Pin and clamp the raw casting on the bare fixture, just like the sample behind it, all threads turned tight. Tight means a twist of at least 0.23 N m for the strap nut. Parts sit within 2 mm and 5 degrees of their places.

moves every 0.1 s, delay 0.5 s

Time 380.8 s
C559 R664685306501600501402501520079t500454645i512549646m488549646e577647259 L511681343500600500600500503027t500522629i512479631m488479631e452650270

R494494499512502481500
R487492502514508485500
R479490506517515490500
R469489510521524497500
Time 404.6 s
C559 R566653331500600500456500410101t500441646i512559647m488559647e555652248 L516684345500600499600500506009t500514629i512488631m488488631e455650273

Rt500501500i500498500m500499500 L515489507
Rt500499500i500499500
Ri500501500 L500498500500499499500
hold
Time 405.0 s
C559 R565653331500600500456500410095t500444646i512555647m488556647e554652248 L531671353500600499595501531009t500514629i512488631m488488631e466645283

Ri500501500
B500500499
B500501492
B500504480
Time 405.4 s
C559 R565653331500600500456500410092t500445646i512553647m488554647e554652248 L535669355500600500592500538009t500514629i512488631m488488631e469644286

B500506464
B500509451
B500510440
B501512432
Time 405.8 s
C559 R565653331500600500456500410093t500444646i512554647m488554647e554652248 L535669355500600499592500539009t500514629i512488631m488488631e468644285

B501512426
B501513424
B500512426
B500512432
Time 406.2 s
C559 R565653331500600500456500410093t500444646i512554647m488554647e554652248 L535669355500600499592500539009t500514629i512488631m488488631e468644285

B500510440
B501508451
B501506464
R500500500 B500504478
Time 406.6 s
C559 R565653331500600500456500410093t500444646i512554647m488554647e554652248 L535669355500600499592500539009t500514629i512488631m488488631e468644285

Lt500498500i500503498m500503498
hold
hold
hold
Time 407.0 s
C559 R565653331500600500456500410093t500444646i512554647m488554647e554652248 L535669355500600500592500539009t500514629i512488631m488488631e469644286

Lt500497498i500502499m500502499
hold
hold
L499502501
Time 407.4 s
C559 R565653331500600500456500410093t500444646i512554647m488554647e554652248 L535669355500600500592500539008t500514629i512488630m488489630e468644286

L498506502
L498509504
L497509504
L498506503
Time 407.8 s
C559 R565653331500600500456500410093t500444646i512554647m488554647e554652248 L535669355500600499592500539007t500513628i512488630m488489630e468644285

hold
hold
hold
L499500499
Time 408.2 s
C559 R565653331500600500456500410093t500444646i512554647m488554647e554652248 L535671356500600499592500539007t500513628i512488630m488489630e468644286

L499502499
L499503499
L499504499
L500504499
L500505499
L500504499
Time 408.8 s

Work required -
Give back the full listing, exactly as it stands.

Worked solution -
Pin and clamp the raw casting on the bare fixture, just like the sample behind it, all threads turned tight. Tight means a twist of at least 0.23 N m for the strap nut. Parts sit within 2 mm and 5 degrees of their places.

moves every 0.1 s, delay 0.5 s

Time 380.8 s
C559 R664685306501600501402501520079t500454645i512549646m488549646e577647259 L511681343500600500600500503027t500522629i512479631m488479631e452650270

R494494499512502481500
R487492502514508485500
R479490506517515490500
R469489510521524497500
Time 404.6 s
C559 R566653331500600500456500410101t500441646i512559647m488559647e555652248 L516684345500600499600500506009t500514629i512488631m488488631e455650273

Rt500501500i500498500m500499500 L515489507
Rt500499500i500499500
Ri500501500 L500498500500499499500
hold
Time 405.0 s
C559 R565653331500600500456500410095t500444646i512555647m488556647e554652248 L531671353500600499595501531009t500514629i512488631m488488631e466645283

Ri500501500
B500500499
B500501492
B500504480
Time 405.4 s
C559 R565653331500600500456500410092t500445646i512553647m488554647e554652248 L535669355500600500592500538009t500514629i512488631m488488631e469644286

B500506464
B500509451
B500510440
B501512432
Time 405.8 s
C559 R565653331500600500456500410093t500444646i512554647m488554647e554652248 L535669355500600499592500539009t500514629i512488631m488488631e468644285

B501512426
B501513424
B500512426
B500512432
Time 406.2 s
C559 R565653331500600500456500410093t500444646i512554647m488554647e554652248 L535669355500600499592500539009t500514629i512488631m488488631e468644285

B500510440
B501508451
B501506464
R500500500 B500504478
Time 406.6 s
C559 R565653331500600500456500410093t500444646i512554647m488554647e554652248 L535669355500600499592500539009t500514629i512488631m488488631e468644285

Lt500498500i500503498m500503498
hold
hold
hold
Time 407.0 s
C559 R565653331500600500456500410093t500444646i512554647m488554647e554652248 L535669355500600500592500539009t500514629i512488631m488488631e469644286

Lt500497498i500502499m500502499
hold
hold
L499502501
Time 407.4 s
C559 R565653331500600500456500410093t500444646i512554647m488554647e554652248 L535669355500600500592500539008t500514629i512488630m488489630e468644286

L498506502
L498509504
L497509504
L498506503
Time 407.8 s
C559 R565653331500600500456500410093t500444646i512554647m488554647e554652248 L535669355500600499592500539007t500513628i512488630m488489630e468644285

hold
hold
hold
L499500499
Time 408.2 s
C559 R565653331500600500456500410093t500444646i512554647m488554647e554652248 L535671356500600499592500539007t500513628i512488630m488489630e468644286

L499502499
L499503499
L499504499
L500504499
L500505499
L500504499
Time 408.8 s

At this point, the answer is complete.